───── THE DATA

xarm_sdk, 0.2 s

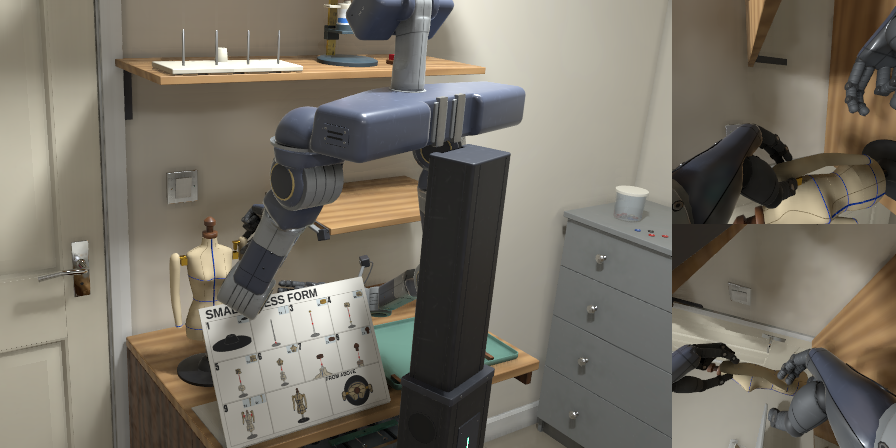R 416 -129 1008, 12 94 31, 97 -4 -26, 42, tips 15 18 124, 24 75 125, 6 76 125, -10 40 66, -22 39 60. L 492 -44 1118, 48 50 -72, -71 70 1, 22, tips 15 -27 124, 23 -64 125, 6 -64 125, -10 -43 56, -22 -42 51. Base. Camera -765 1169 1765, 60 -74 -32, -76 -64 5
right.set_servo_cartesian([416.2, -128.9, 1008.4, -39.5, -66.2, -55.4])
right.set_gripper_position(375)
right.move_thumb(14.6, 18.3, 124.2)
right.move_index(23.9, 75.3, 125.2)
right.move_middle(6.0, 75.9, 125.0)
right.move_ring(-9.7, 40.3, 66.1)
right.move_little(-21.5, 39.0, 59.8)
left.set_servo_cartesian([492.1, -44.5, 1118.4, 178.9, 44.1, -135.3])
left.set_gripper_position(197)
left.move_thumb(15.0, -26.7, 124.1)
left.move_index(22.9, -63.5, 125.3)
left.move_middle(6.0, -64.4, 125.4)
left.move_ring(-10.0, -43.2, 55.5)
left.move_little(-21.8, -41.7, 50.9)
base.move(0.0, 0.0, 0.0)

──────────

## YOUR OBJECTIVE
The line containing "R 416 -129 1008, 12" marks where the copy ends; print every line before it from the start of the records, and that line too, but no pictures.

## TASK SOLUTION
xarm_sdk, 0.2 s

R 416 -129 1008, 12 94 31, 97 -4 -26, 42, tips 15 18 124, 24 75 125, 6 76 125, -10 40 66, -22 39 60. L 492 -44 1118, 48 50 -72, -71 70 1, 22, tips 15 -27 124, 23 -64 125, 6 -64 125, -10 -43 56, -22 -42 51. Base. Camera -765 1169 1765, 60 -74 -32, -76 -64 5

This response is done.